Reimaginar la evaluación en tiempos de cambio: De la fatiga metodológica a la arquitectura del impacto
Bajada
La evaluación no enfrenta solo un problema de métodos. En un mundo más interdependiente, incierto y disputado, su desafío central es rediseñarse como sistema: más conectada con políticas y planificación, más colaborativa, más capaz de integrar enfoques transversales, más abierta a redistribuir poder y más sostenida por instituciones que cuidan, aprenden y usan evidencia.
La evaluación atraviesa una paradoja incómoda: nunca hemos tenido tantas herramientas, datos y metodologías, y sin embargo su influencia real en decisiones públicas sigue siendo limitada. El problema ya no es técnico. Es más profundo: es una crisis de diseño, de relevancia y de sentido.
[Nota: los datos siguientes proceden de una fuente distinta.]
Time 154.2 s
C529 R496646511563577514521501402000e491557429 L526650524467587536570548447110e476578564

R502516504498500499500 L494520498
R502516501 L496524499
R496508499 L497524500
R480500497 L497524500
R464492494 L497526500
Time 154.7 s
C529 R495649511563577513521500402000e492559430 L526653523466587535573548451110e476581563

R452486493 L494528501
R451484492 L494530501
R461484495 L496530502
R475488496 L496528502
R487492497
Durante décadas, el campo se apoyó en un paradigma tecnocrático basado en medición, estandarización y rendición de cuentas. Ese modelo produjo avances importantes, pero hoy muestra límites evidentes: ritualización, fragmentación, baja utilización y desconexión con los procesos reales de decisión (Dahler-Larsen, 2012; Bamberger et al., 2019). Al mismo tiempo, los problemas públicos son cada vez más complejos, interdependientes y políticamente disputados, lo que ha reabierto el debate sobre el papel real de la evaluación en la toma de decisiones (OECD, 2023).
Sin embargo, como se ha argumentado recientemente, la evaluación sigue operando en muchos contextos como si el mundo fuera lineal, sectorial y estable (Rodríguez-Ariza, 2025a).
Por eso, el giro que hoy necesitamos no consiste en mejorar la evaluación como práctica aislada, sino en reimaginarla como sistema.
A lo largo de este artículo se desarrollan seis ideas conectadas:
(1) el problema es de diseño, no de métodos;
(2) la colaboración es infraestructura, no valor;
(3) la evaluación sigue siendo sectorial en un mundo interdependiente;
(4) evaluar hoy implica redistribuir poder;
(5) sin cuidado no hay sistema sostenible;
(6) el cambio real es pasar del individuo al sistema.
En conjunto, estas ideas apuntan a una tesis clara:
la evaluación solo será relevante si se convierte en una arquitectura institucional de aprendizaje, decisión y transformación, conectada con políticas, planificación y enfoques cross-sectoriales.